Depois da diligência interestadual, o 25º BPM enviou uma equipe de militares Rua A, s/n, Porto d’ Aldeia, em São Pedro d’ Aldeia, na Região dos Lagos. A cidade tem 104.029 habitantes e é vizinha de Cabo Frio e Arraial do Cabo.
Bruno foi encontrado em uma mata próximo a uma casa. Ele não apresentou resistência à prisão e colaborou com os militares. O goleiro foi conduzido à 125ª DP para os procedimentos cabíveis.
Depois, a PMERJ encaminhou a ocorrência à 127ª DP. Com a prisão, o goleiro Bruno perde o livramento condicional que havia sido concedido e regride ao regime semiaberto.
Foragido desde 5 de março, o suspeito teve o benefício revogado devido ao descumprimento de medidas cautelares, ao se ausentar do Rio sem autorização da Justiça.
Entenda por que Bruno volta à prisão
Segundo o Tribunal de Justiça do Rio de Janeiro (TJRJ), Bruno foi considerado foragido por se ausentar do Rio sem autorização do Juízo da Execução Penal, que, na ocasião, viajou com o time do Vasco do Acre para disputar a 1ªa fase da Copa do Brasil.

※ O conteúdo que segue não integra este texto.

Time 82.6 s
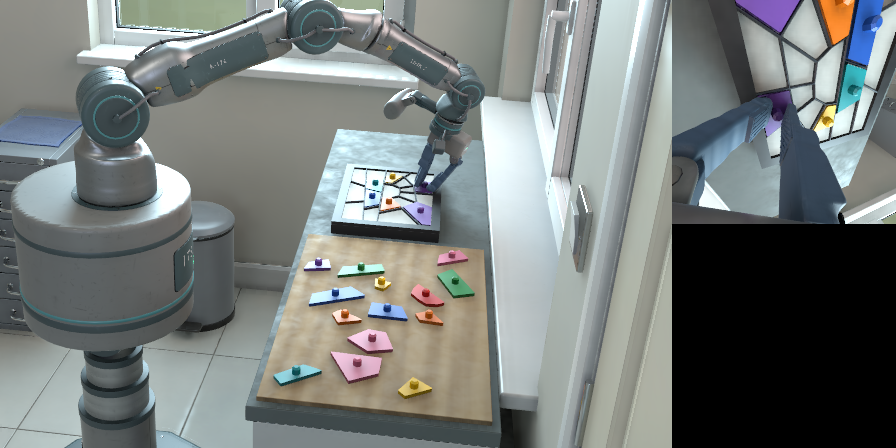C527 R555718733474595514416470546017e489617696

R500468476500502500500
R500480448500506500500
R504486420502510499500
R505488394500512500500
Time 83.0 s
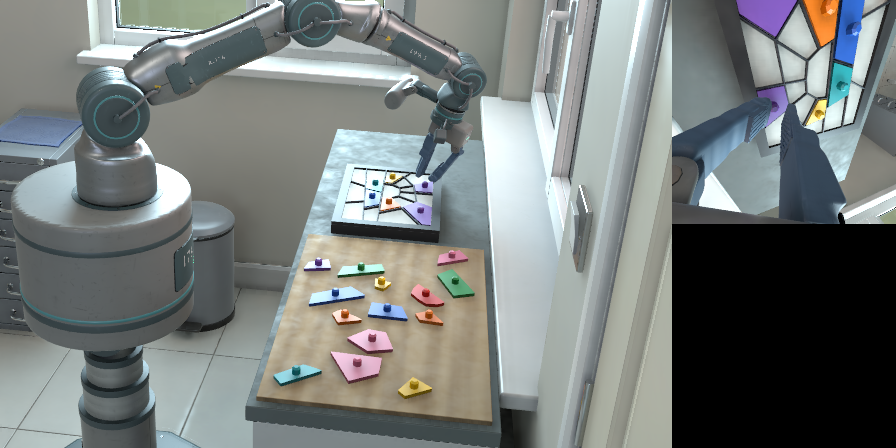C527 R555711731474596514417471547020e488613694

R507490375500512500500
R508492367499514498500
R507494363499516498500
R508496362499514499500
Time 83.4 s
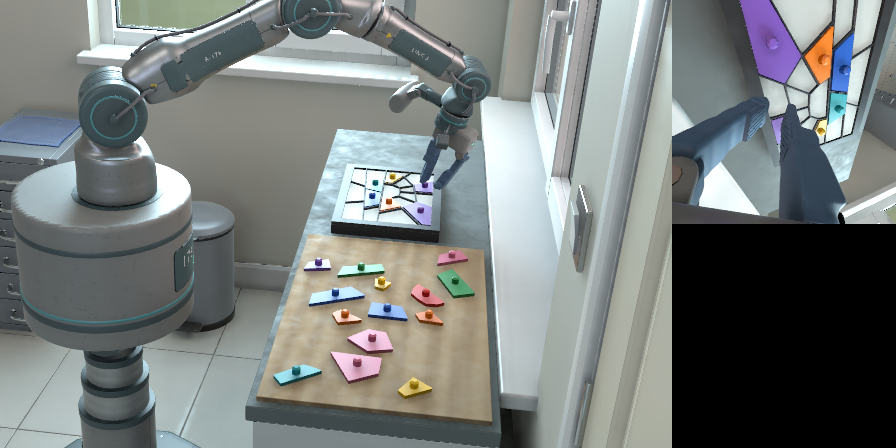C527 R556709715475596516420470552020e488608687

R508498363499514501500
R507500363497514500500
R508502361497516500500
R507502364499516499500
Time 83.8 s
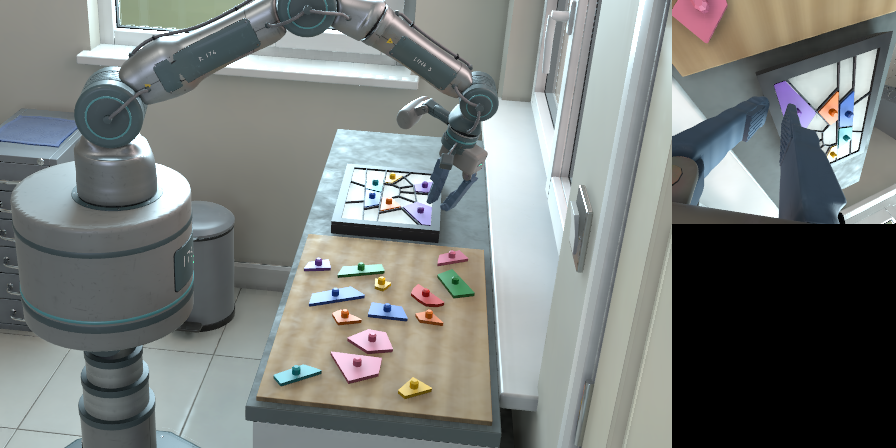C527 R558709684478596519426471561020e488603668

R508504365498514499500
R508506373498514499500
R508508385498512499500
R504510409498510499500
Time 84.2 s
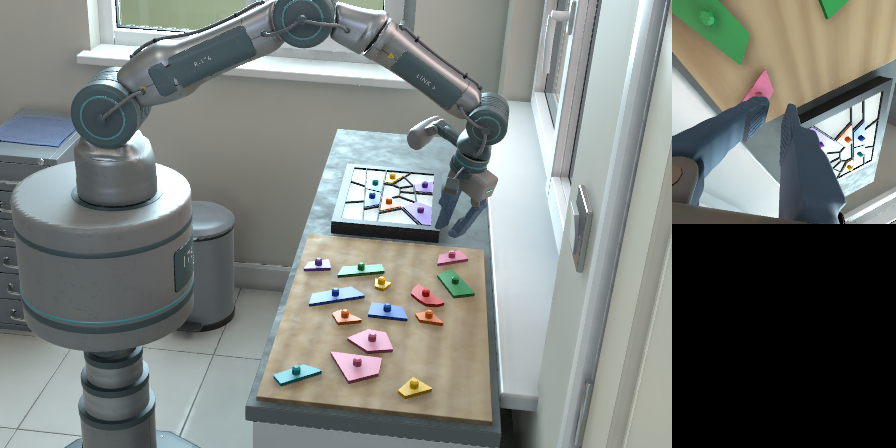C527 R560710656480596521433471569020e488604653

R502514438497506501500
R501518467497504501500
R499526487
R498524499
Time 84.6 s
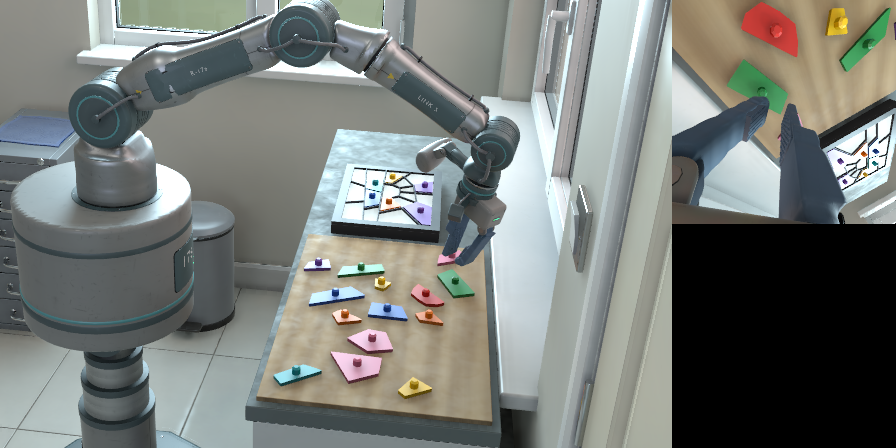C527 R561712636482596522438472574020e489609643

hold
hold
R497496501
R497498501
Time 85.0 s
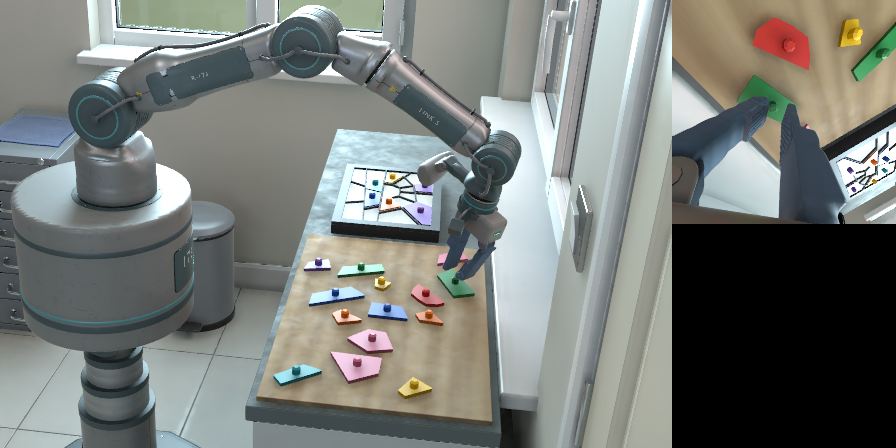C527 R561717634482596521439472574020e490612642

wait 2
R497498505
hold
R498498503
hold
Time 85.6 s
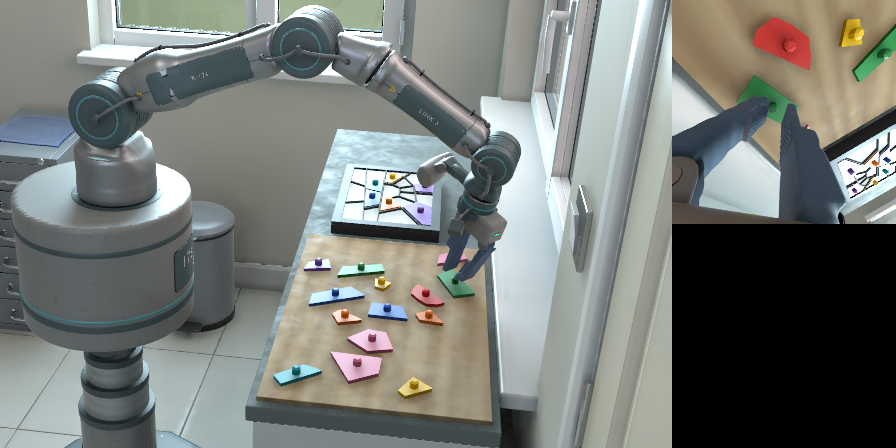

A Corte acrescentou que, com o descumprimento desta medida, o goleiro Bruno perdeu o benefício de livramento condicional e vai voltar para a prisão, no regime semiaberto, com uma pena de 16 anos.
O Ministério Público do Rio de Janeiro (MPRJ) argumentou, ainda, que Bruno deixou de atualizar o endereço por 3 anos; não respeitou horários de recolhimento; frequentou locais proibidos — como um jogo do Flamengo, ex-clube dele, no Maracanã, em fevereiro —; e fez outras viagens sem autorização judicial.
O goleiro foi condenado a 22 anos e 3 meses de prisão por homicídio triplamente qualificado, sequestro e ocultação de cadáver da modelo Eliza Samudio, em 2013. Em 2019, ele teve progressão para o regime semiaberto e, em janeiro de 2023, conseguiu a liberdade condicional.